Rade Zagorac

Free Agent
- Position: Small forward / power forward

Personal information
- Born: 12 August 1995 (age 31) Belgrade, Serbia, FR Yugoslavia
- Listed height: 2.05 m (6 ft 9 in)
- Listed weight: 100 kg (220 lb)

Career information
- NBA draft: 2016: 2nd round, 35th overall pick
- Drafted by: Boston Celtics
- Playing career: 2012–present

Career history
- 2012–2017: Mega Basket
- 2013–2014: →Smederevo 1953
- 2017–2018: Real Betis
- 2018–2022: Partizan
- 2022–2023: Avtodor Saratov
- 2023–2024: Samara
- 2024–2025: Büyükçekmece
- 2025–2026: Kaohsiung Aquas

Career highlights
- 3× Serbian Cup winner (2016, 2019, 2020); ABA League Supercup winner (2019);
- Stats at Basketball Reference

= Rade Zagorac =

Serbian basketball player

Rade Zagorac (Раде Загорац; born 12 August 1995) is a Serbian professional basketball player who last played for the Kaohsiung Aquas of the Taiwan Professional Basketball League (TPBL). Standing at 6 ft 9 in (2.06 m), he plays at the small forward and power forward positions.

==Professional career==
Zagorac began his professional career with Mega Vizura starting with 2012–13 season. He spent the 2013–14 season on loan to Smederevo 1953. He returned to Mega for the 2014–15 season.

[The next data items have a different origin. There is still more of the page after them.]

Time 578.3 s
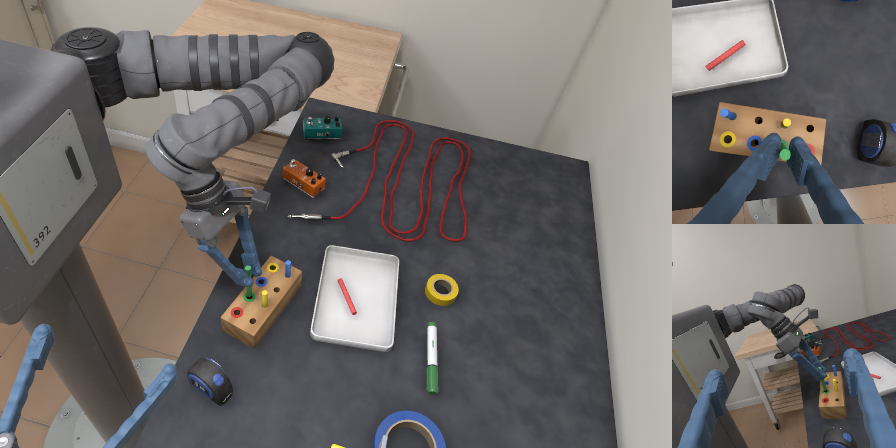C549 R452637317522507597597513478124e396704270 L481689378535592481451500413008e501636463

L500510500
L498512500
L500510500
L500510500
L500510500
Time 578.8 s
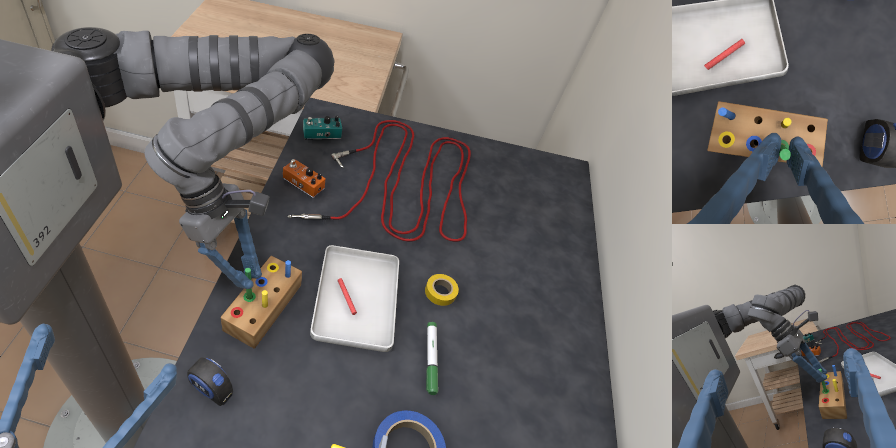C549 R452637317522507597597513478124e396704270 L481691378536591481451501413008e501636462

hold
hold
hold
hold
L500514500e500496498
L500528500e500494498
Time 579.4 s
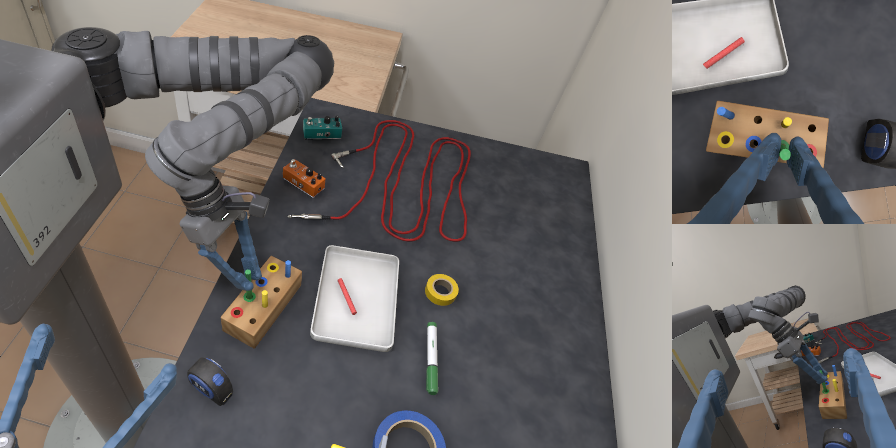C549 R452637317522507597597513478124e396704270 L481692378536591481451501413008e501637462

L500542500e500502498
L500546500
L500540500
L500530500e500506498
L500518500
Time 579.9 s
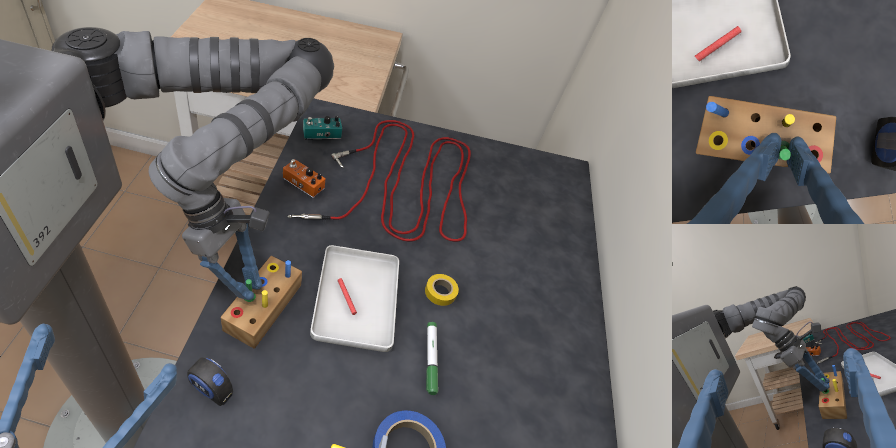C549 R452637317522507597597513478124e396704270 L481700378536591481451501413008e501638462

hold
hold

On 1 October 2015, in the Round 1 game of the Adriatic League against Crvena zvezda, he broke his left arm. He returned to the court on 17 January in a game against Tajfun. Until the end of the season he played a total of 13 Adriatic League games, averaging 13.1 points, 5.9 rebounds and 2.4 assists per game. Mega Leks made it to the Finals where it lost to Crvena zvezda. In April 2015, Zagorac declared himself eligible for the 2015 NBA draft, only to withdraw later. On 2 July 2016, Zagorac signed a new two-year contract with Mega Leks. Over 26 games in the 2016–17 ABA League season, he averaged 15 points, 6.5 rebounds and 2.5 assists per game.

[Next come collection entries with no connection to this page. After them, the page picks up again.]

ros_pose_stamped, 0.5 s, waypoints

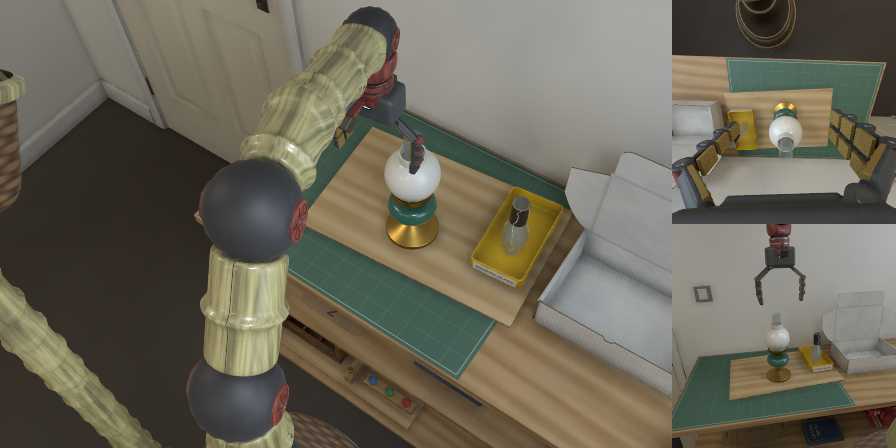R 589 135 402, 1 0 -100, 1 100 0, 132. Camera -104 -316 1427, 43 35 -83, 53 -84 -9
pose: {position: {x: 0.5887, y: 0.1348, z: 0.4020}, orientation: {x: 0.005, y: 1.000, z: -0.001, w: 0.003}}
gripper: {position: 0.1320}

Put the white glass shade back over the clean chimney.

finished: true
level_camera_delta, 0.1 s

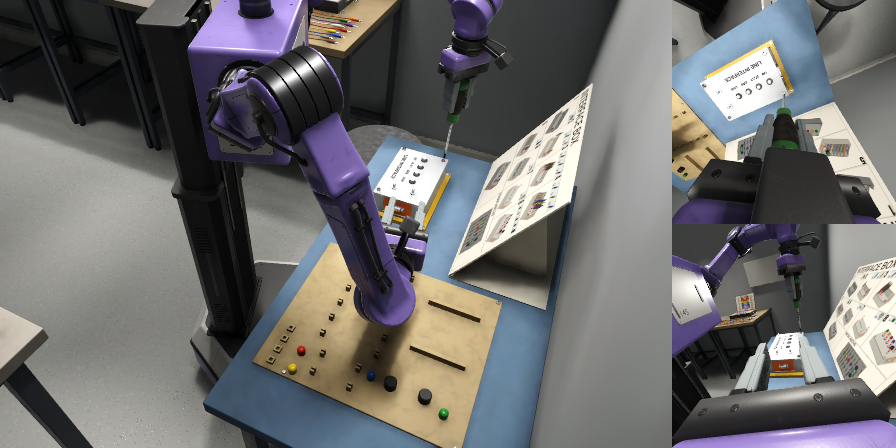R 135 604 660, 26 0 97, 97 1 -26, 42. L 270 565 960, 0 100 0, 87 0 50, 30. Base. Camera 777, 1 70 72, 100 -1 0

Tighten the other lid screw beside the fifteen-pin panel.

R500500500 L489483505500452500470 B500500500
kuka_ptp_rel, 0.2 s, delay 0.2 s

On 23 June 2016, Zagorac was selected with the 35th overall pick in the NBA draft by the Boston Celtics. His draft rights were later traded to the Memphis Grizzlies, for a future first-round pick. He played for Grizzlies during the 2017 NBA Summer League. On 17 July 2017, he signed with the Grizzlies. On 16 October, Grizzlies waived him prior the start of the 2017–18 season.

On 28 November 2017, Zagorac signed with Spanish club Real Betis Energía Plus until the end of the 2018–19 season. On 29 June 2018, Real Betis Energía Plus parted ways with Zagorac.

On 30 June 2018, Zagorac signed a two-year deal with Partizan. He left Partizan in July 2022.

On 24 September 2022, Zagorac signed a one-year contract with Russian club Avtodor Saratov of the VTB United League. On 17 June 2023, he signed with BC Samara for the 2023–24 season.

On November 28, 2024, he signed with ONVO Büyükçekmece of the Basketbol Süper Ligi (BSL).

On December 17, 2025, Zagorac signed with the Kaohsiung Aquas of the Taiwan Professional Basketball League (TPBL).

On July 26, 2026, the Kaohsiung Aquas announced that Zagorac left the team.

==3x3 basketball career==
Zagorac won the gold medal at the 2012 FIBA 3x3 Under-18 World Championships representing Serbia national 3x3 under-18 team together with Luka Anđušić, Miloš Janković, and Mihajlo Andrić.

== Off the court ==
Zagorac and Nenad Miljenović established the ABA League Players Union in July 2020. The Union is a non-profit organization and trade union based in Belgrade, Serbia, that represents ABA League players.